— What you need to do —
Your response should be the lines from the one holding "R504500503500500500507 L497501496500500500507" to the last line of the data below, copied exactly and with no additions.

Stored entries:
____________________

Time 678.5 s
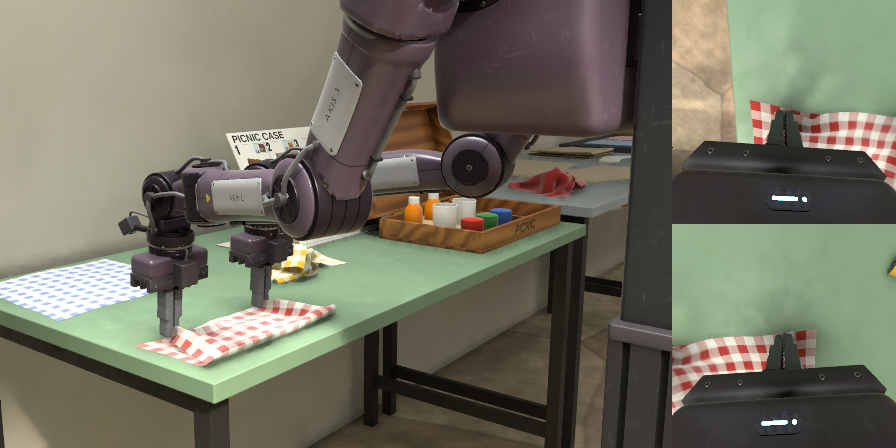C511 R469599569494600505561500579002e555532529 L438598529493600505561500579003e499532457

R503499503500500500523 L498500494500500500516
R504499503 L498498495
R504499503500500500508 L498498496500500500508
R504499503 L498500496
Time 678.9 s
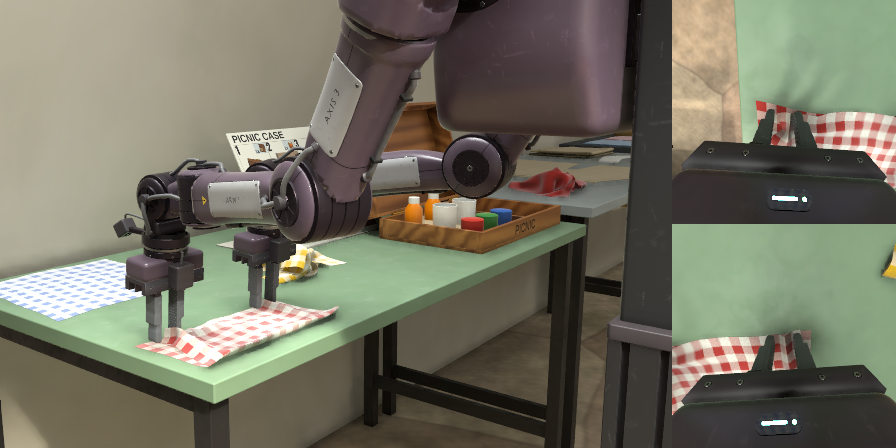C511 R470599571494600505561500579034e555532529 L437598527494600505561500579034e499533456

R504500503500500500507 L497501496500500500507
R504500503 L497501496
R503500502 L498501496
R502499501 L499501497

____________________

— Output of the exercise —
R504500503500500500507 L497501496500500500507
R504500503 L497501496
R503500502 L498501496
R502499501 L499501497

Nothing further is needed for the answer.